JJ tom
JJ tom

Reputation: 13

Creating a million (or more) string array in C

I'm running into a problem creating an array big enough to store words from a large text document (think books).

Usually, I would just do:

char wordList[1000000][30];

But, as expected the program crashes as soon as it tries to initialize the array. So, I tried a few different things, such as:

char *wordList[30]
int k=0;
while(k<1000000){
   wordList[k]= malloc(sizeof(char)*30);
   k++;
}

This, too, didn't work. So I'm wondering if there is an easier way. I know its possible. For the first option, my research as lead my to believe the the variable is initialized on the stack (which has small memory) and segfaults.

I'm not sure why the second one fails. Any suggestions? I've searched everywhere I could to find an answer, but most of the suggestions are in java or c++ where you just call new, or arraylist etc.

Upvotes: 0

Views: 2631

Answers (2)

In practice, a good rule of thumb when programming in C is that "big" data should be allocated in heap memory.

(I am guessing that you are coding for an ordinary laptop or desktop machine running some common operating system; I'm actually thinking of a desktop Linux computer, like the machine I am answering here; but you could adapt my answer to a desktop running some Windows, to a tablet running some Android, to an Apple computer running some MacOSX)

Notice that your current wordList is 30 megabytes (that is sizeof(wordList)==30000000). That is big! But in some cases not big enough (probably not enough for the whole Saint James bible, and certainly not for the entire laws, decrees, and juridictions of US or of France, or for the archive of a century-old newspaper). You can easily find textual data of more than several dozens of megabytes today, such as all the messages on StackOverflow.

You may need to understand more about current operating systems to understand all of my answer; I recommend reading Operating Systems: Three Easy Pieces and, if your computer runs Linux and you want to code for Linux, Advanced Linux Programming.

You don't want to allocate a big array (or any kind of big data) as local variables (or with alloca(3) ...) on your call stack, because the call stack is limited (typically to one megabyte, or a few of them). On some special computers (think of expensive servers running some specially configured Linux) you could raise that (machine call stack) limit, but perhaps not easily, to several dozens of megabytes. Expecting a gigabyte call stack is not reasonable.

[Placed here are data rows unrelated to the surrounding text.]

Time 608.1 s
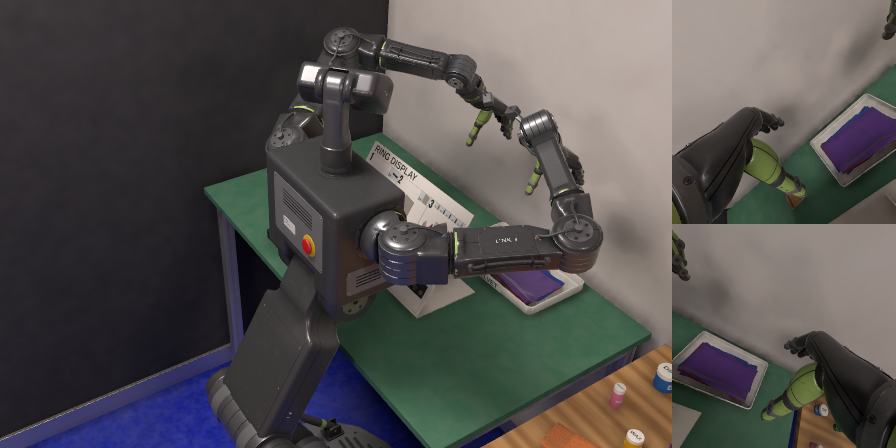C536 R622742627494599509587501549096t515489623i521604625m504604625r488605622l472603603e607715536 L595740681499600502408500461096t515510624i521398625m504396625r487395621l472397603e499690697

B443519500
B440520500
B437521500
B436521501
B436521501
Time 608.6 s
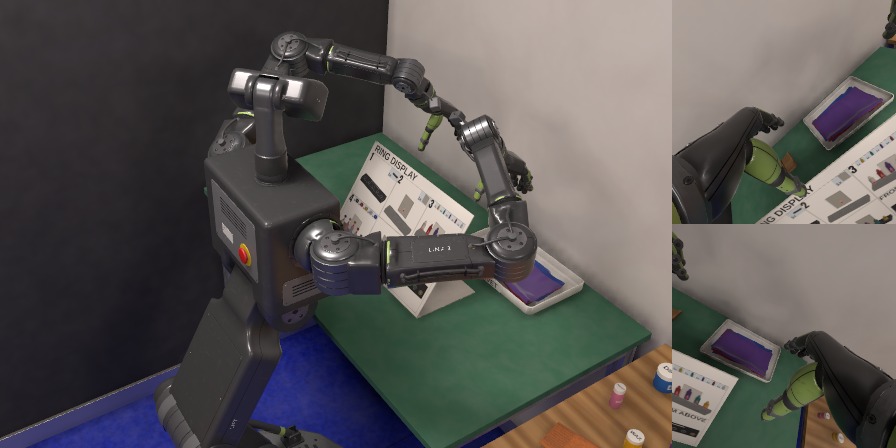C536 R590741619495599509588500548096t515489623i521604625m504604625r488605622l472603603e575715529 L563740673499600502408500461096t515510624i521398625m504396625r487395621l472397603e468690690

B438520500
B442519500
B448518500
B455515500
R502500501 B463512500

You probably don't want to have huge global or static data (those allocated at compile time in your data segment) of fixed size. If you did that, your program might still lack of memory (because you under-estimated that fixed size) or could not even start on smaller computers (e.g. if your data segment had 20Gbytes, your executable might start on my desktop with 32Gbytes, but would fail to start -at execve(2) time- on your laptop with only 16Gbytes).

The remaining option is usual practice: allocate all "big" data in heap memory by indirectly using primitives growing your virtual address space. In standard C, you'll extensively use malloc and friends (e.g. calloc) - with free to release memory. FWIW, the underlying primitives (to grow the virtual address space) on Linux include mmap(2) and related system calls (and may be called by the malloc implementation on your system). But the standard C dynamic memory allocation techniques (that is malloc & free) are hiding these gory (implementation specific) details in the C standard library (so your code using malloc & free could become portable with efforts from your part).

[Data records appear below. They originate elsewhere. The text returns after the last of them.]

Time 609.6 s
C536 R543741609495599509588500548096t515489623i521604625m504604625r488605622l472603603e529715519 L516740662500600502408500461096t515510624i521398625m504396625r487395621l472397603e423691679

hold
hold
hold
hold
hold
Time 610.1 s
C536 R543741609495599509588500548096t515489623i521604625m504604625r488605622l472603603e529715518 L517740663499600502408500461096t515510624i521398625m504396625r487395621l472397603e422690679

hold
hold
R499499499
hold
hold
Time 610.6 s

Read some coding rules, e.g. the GNU ones, related to memory usage, and robust programs, notably:

Avoid arbitrary limits on the length or number of any data structure, including file names, lines, files, and symbols, by allocating all data structures dynamically

(emphasis is mine)

Practically speaking, your wordList (that is a poor name, it is not a list but a vector or a table) should probably be a dynamically allocated array of pointers to dynamically allocated strings. You could declare it as char**wordList; and you want to keep its allocated size and used length (perhaps in two other global variables, size_t allocatedSize, usedLength; ...). You might prefer to use a struct ending with a flexible array member

Don't forget to check against failure of malloc. Perhaps you want to initialize your data with something like:

allocatedSize=1000;
usedLength=0;
wordList= calloc(allocatedSize, sizeof(char*));
if (!wordList) { perror("initial calloc wordlist"); exit(EXIT_FAILURE); };

Here is a routine to add a new word to your wordList; that routine does not check if the word is indeed new (maybe you want to use some other data structure, like some hash-table, or some self balancing binary search tree); if you want to keep only unique words, read some Introduction to Algorithms. Otherwise, you could use:

void add_new_word(const char*w) {
   if (usedLength >= allocatedSize) {
     size_t newsize = 4*usedLength/3+10;

(heuristically, we don't want to re-allocate wordList too often; hence the "geometrical" growth above)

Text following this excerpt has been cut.